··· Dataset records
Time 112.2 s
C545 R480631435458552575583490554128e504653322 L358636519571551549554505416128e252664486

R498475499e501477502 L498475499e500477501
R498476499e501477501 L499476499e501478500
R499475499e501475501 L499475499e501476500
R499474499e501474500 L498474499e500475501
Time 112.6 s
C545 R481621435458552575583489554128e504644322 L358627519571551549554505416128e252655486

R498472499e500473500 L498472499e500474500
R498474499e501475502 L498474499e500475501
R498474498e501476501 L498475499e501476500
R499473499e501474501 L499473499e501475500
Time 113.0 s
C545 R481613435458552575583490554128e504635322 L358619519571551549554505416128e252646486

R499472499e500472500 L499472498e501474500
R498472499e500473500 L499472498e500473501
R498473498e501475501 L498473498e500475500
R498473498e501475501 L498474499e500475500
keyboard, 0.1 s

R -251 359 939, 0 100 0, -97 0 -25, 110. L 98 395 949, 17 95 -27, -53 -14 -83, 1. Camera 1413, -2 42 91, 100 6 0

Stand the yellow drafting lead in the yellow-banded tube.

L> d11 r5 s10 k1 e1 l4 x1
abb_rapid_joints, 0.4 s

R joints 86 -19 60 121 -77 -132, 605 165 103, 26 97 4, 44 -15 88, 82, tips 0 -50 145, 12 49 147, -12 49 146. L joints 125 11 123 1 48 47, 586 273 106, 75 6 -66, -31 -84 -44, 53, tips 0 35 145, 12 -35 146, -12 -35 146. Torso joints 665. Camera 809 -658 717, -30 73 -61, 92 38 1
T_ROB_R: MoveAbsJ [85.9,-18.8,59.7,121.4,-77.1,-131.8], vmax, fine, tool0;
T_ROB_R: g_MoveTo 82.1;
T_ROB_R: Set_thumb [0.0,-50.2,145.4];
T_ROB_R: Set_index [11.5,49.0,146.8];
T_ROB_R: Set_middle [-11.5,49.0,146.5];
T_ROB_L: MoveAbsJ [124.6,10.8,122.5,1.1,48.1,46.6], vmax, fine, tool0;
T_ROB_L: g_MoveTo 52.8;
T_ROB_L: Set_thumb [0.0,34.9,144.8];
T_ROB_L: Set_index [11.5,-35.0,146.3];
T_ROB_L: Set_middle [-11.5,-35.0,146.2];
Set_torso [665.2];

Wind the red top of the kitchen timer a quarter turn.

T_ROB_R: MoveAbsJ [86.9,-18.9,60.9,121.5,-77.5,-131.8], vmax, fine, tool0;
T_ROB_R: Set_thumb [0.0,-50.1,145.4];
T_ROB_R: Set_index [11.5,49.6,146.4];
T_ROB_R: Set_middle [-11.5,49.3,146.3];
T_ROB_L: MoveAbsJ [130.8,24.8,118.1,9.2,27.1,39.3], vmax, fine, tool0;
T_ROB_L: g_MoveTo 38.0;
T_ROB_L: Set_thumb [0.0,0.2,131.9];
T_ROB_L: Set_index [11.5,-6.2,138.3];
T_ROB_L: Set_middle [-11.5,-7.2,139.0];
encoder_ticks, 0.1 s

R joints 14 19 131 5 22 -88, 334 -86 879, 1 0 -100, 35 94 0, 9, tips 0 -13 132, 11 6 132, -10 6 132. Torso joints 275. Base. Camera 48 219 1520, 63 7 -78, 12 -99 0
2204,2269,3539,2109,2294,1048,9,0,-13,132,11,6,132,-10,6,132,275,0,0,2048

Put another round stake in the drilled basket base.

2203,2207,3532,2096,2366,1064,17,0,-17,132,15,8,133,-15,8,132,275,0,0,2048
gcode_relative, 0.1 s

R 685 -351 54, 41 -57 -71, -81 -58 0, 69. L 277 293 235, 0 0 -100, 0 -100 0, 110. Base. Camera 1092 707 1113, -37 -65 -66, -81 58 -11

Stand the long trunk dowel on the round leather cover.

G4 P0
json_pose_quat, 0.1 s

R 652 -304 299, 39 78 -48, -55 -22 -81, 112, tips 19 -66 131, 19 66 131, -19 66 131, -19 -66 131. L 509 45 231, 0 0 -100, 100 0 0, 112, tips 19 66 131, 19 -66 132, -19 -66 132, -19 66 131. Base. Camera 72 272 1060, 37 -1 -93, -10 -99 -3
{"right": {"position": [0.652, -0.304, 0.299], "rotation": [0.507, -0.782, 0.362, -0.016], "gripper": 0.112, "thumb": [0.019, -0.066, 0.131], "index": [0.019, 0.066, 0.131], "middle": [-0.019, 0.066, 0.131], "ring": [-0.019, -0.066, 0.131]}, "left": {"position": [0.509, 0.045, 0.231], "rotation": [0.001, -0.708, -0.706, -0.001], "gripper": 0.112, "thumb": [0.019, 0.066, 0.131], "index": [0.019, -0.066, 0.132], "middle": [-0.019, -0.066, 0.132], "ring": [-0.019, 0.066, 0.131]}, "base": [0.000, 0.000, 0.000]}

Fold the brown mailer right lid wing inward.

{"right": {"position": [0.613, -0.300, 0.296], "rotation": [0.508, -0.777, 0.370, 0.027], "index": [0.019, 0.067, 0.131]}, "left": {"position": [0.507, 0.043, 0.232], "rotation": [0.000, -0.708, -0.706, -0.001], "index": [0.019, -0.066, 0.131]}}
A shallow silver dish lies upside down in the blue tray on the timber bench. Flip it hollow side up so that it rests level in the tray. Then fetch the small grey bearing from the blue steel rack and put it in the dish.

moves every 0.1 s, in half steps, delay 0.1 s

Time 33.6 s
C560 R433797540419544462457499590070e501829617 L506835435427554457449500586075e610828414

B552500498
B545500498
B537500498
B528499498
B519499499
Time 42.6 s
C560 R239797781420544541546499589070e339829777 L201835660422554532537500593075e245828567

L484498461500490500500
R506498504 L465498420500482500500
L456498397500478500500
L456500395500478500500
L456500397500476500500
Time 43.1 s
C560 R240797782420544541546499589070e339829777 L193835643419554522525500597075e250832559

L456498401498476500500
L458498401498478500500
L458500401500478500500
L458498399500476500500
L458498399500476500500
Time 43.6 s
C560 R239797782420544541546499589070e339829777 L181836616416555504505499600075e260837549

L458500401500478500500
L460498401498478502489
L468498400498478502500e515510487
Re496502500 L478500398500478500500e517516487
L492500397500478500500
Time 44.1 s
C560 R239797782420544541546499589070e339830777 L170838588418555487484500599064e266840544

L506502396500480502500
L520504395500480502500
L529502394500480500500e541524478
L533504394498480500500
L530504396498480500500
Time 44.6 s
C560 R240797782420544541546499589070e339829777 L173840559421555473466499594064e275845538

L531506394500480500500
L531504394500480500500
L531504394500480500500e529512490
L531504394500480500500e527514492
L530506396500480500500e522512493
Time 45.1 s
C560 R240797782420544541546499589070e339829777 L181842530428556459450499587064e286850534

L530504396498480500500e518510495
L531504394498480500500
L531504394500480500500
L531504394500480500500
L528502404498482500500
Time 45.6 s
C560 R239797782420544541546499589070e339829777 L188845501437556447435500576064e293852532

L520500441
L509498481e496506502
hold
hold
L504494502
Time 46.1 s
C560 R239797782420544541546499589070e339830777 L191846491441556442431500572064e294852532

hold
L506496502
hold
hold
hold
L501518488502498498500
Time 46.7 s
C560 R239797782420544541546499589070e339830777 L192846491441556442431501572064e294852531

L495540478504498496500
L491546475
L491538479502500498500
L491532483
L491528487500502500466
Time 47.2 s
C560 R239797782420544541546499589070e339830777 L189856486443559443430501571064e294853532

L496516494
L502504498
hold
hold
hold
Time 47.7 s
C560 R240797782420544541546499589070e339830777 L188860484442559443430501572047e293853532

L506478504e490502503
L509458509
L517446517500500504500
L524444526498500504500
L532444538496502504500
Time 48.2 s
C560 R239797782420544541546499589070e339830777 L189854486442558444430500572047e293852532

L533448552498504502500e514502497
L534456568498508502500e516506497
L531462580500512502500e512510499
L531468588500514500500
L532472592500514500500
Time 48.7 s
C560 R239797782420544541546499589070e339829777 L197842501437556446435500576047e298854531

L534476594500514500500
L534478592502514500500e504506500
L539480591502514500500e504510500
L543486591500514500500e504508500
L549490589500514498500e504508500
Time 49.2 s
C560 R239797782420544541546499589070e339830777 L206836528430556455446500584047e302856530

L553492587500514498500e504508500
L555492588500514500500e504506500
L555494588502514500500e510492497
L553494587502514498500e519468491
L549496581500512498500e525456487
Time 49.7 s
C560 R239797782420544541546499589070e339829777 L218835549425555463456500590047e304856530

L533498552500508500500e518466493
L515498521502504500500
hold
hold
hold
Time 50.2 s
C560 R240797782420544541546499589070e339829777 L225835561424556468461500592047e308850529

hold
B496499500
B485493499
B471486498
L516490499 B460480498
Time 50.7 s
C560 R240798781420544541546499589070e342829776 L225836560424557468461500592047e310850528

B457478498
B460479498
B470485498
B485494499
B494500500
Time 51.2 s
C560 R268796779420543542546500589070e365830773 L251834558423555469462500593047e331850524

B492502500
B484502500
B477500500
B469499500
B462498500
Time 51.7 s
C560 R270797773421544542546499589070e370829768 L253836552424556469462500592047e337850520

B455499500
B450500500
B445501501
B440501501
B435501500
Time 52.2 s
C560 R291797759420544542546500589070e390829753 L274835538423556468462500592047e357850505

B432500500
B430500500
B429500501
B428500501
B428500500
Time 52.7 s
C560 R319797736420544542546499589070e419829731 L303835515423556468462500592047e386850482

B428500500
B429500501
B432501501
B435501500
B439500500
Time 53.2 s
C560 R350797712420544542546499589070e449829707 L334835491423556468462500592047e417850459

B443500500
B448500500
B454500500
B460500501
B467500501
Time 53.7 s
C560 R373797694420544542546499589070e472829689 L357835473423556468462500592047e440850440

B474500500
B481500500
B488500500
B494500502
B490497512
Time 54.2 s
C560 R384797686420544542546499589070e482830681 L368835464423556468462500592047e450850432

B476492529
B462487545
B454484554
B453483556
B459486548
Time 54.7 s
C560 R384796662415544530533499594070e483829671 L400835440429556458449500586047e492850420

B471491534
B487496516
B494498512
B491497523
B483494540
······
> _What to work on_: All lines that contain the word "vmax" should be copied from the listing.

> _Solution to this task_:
T_ROB_R: MoveAbsJ [85.9,-18.8,59.7,121.4,-77.1,-131.8], vmax, fine, tool0;
T_ROB_L: MoveAbsJ [124.6,10.8,122.5,1.1,48.1,46.6], vmax, fine, tool0;
T_ROB_R: MoveAbsJ [86.9,-18.9,60.9,121.5,-77.5,-131.8], vmax, fine, tool0;
T_ROB_L: MoveAbsJ [130.8,24.8,118.1,9.2,27.1,39.3], vmax, fine, tool0;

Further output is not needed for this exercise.